The covariance between two random variables measures the degree to which the two variables move together – it captures the linear relationship.
Properties of covariance:
▪ positive covariance: variables move together
▪ negative covariance: variables move in opposite directions
▪ covariance of variable with itself == variance

Pitfalls of covariance:
▪ actual value of covariance not meaningful
▪ can range from minus to plus infinity
▪ squared units

The correlation coefficient (r) measures the strength of the linear relationship (correlation) between two variables. It´s the standardized
covariance and is easier to interpret as values are between -1 and +1.

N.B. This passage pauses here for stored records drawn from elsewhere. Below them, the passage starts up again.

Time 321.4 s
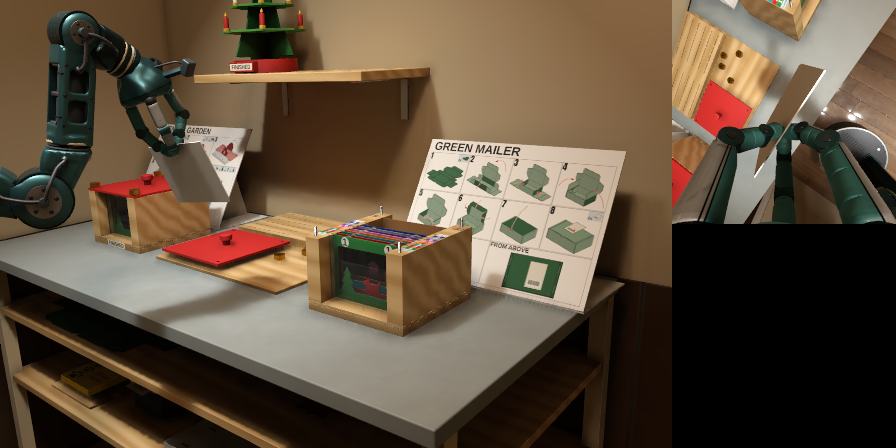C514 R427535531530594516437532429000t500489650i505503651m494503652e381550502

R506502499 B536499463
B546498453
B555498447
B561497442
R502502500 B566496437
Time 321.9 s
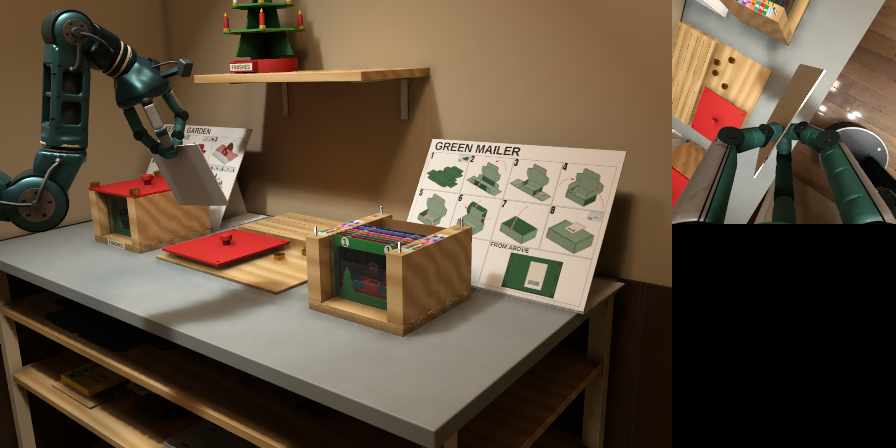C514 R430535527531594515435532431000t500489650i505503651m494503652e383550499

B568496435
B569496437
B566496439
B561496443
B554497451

Correlation Coefficient (r) Interpretation:
r = 1 - perfect positive correlation
0 < r < 1 - Positive linear relationship
r = 0 - no linear relationship
-1 < r < 0 - negative linear relationship
r = -1 - perfect negative correlation
Simulating correlated data:
import matplotlib.pyplot as plt
import numpy as np
import scipy.stats as stats
N = 66
# generate correlated data
x = np.random.randn(N)
y = x + np.random.randn(N)
# plot the data
plt.plot(x,y,'kp',markerfacecolor='b',markersize=12)
plt.xlabel('Variable X')
plt.ylabel('Variable Y')
plt.xticks([])
plt.yticks([])
plt.show()

3 ways to calculate covariance:
## compute covariance
# precompute the means
meanX = np.mean(x)
meanY = np.mean(y)
### the loop method
covar1 = 0
for i in range(N):
covar1 = covar1 + (x[i]-meanX)*(y[i]-meanY)

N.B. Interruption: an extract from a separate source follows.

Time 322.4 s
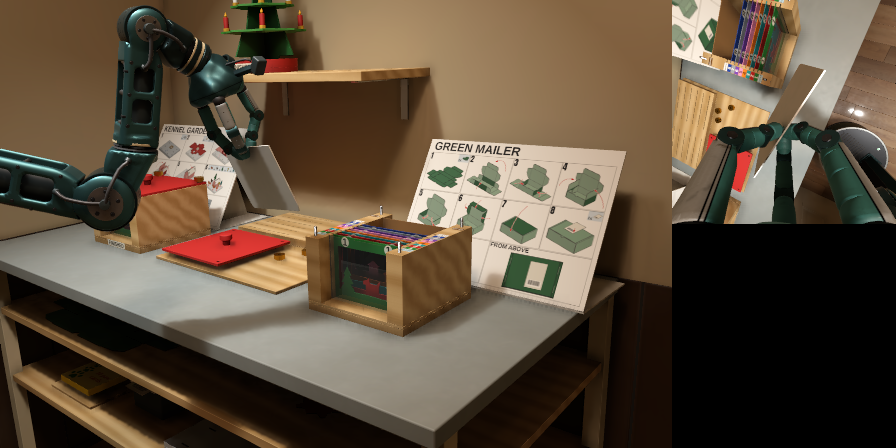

# and now for the normalization
covar1 = covar1/(N-1)
### the linear algebra method
xCent = x-meanX
yCent = y-meanY
covar2 = np.dot(xCent,yCent) / (N-1)
### the Python method
covar3 = np.cov(np.vstack((x,y)))
print(covar1,covar2,covar3)
OUT:
0.9609676940493194 0.9609676940493196 [[1.03431923 0.96096769]
[0.96096769 2.32630356]]
2 ways to calculate correlation:
## now for correlation
### the long method
corr_num = sum( (x-meanX) * (y-meanY) )
corr_den = sum((x-meanX)**2) * sum((y-meanY)**2)

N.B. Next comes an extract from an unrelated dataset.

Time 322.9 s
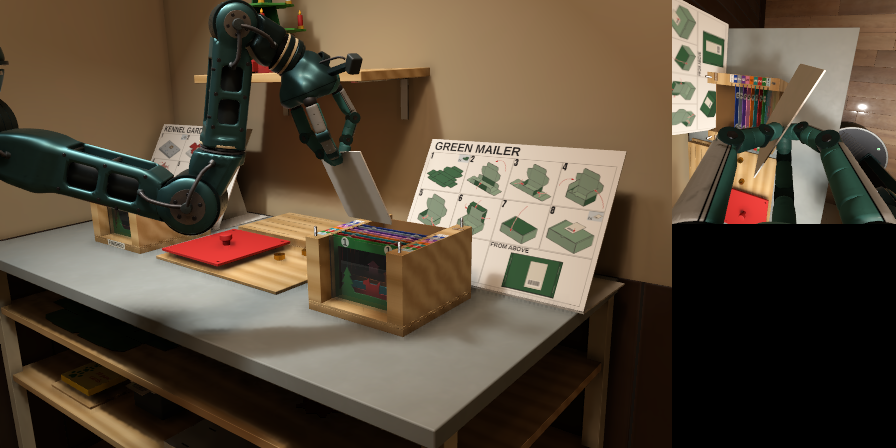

corr1 = corr_num/np.sqrt(corr_den)
### the Python method
corr2 = np.corrcoef(np.vstack((x,y)))
print(corr1,corr2)
OUT:
0.6195099623133035 [[1. 0.61950996]
[0.61950996 1. ]]
Calculating correlation with statistical significance:
r,p = stats.pearsonr(x,y)
print(r,p)
OUT:
0.6195099623133037 2.926584255137327e-08